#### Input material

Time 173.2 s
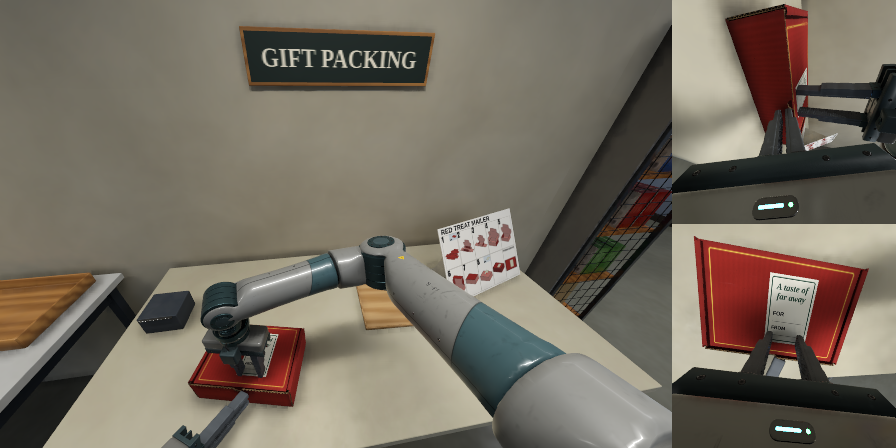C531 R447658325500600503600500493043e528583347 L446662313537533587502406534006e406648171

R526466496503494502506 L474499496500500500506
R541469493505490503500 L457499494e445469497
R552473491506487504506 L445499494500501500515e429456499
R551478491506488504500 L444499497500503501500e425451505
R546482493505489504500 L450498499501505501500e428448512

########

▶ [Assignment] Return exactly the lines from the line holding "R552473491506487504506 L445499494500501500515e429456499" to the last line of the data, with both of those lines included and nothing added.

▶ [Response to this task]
R552473491506487504506 L445499494500501500515e429456499
R551478491506488504500 L444499497500503501500e425451505
R546482493505489504500 L450498499501505501500e428448512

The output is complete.